Ingredients:
For the Protein & Marinade:
1 lb chicken breast, cut into bite-sized pieces
1 tablespoon low-sodium soy sauce
1 teaspoon grated ginger
2 cloves garlic, minced
1 tablespoon cornstarch
Vegetables:
2 carrots, julienned
2 bell peppers, sliced
2 cups broccoli florets
1 cup sugar snap peas
1 cup baby corn
1 cup water chestnuts
2 cups baby bok choy, chopped
1 red onion, sliced
Sauce:
1 cup coconut cream
2 tablespoons low-sodium soy sauce
1 tablespoon fish sauce
1 lime, juiced
1 tablespoon grated ginger
3 cloves garlic, minced
1 lemongrass stalk, bruised and chopped
1 tablespoon honey
1 red chili, finely chopped (optional)
Finishing:
1 cup roasted cashews
Fresh cilantro
Fresh Thai basil
2 tablespoons coconut oil for cooking
Instructions:
Marinate chicken in soy sauce, ginger, garlic, and cornstarch for 20 minutes.
Mix all sauce ingredients in a bowl. Set aside.
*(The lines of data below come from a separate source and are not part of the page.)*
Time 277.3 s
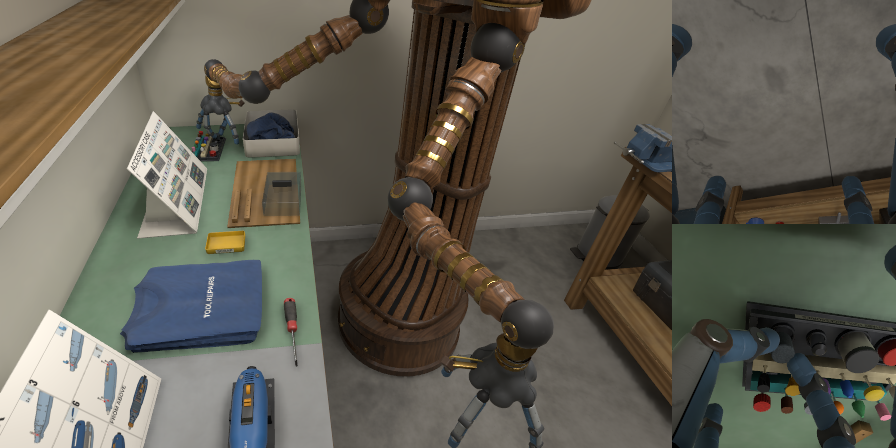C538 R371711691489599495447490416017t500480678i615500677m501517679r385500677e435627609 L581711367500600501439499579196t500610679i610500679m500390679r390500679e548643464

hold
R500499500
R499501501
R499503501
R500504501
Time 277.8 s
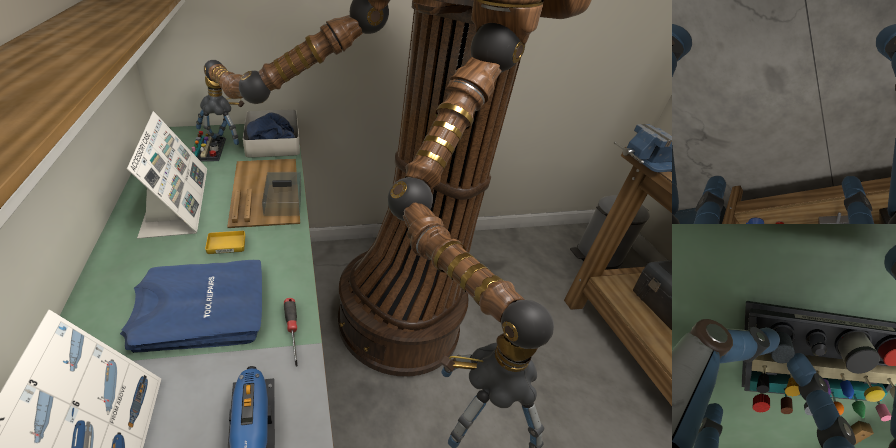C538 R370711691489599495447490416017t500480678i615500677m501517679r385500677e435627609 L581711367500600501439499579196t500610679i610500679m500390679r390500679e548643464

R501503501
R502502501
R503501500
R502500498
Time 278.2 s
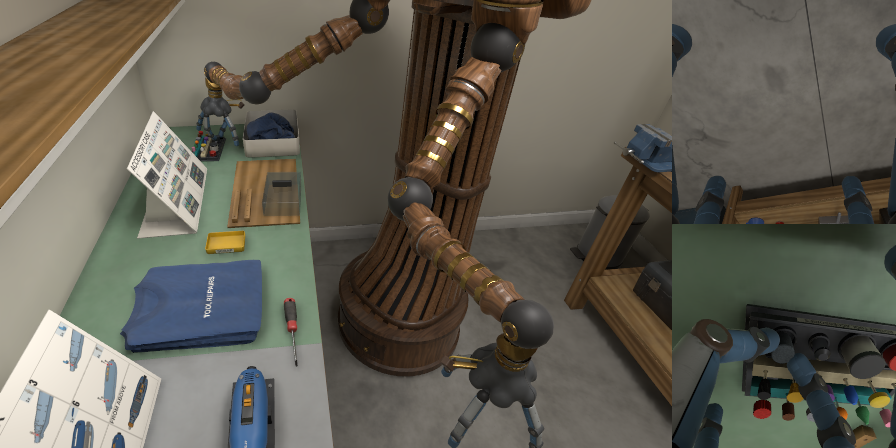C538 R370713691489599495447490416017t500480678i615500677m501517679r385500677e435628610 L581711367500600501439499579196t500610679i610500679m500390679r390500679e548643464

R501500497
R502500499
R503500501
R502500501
Heat 1 tablespoon coconut oil in a large wok over high heat. Stir-fry chicken in batches until golden and cooked through (3-4 minutes). Remove and set aside.
Add remaining oil. Stir-fry onions, carrots, and broccoli for 2 minutes.
Add bell peppers, baby corn, and water chestnuts. Stir-fry for 2 minutes.
Add snap peas and bok choy. Cook for 1 minute.
Return chicken to wok. Pour in sauce mixture.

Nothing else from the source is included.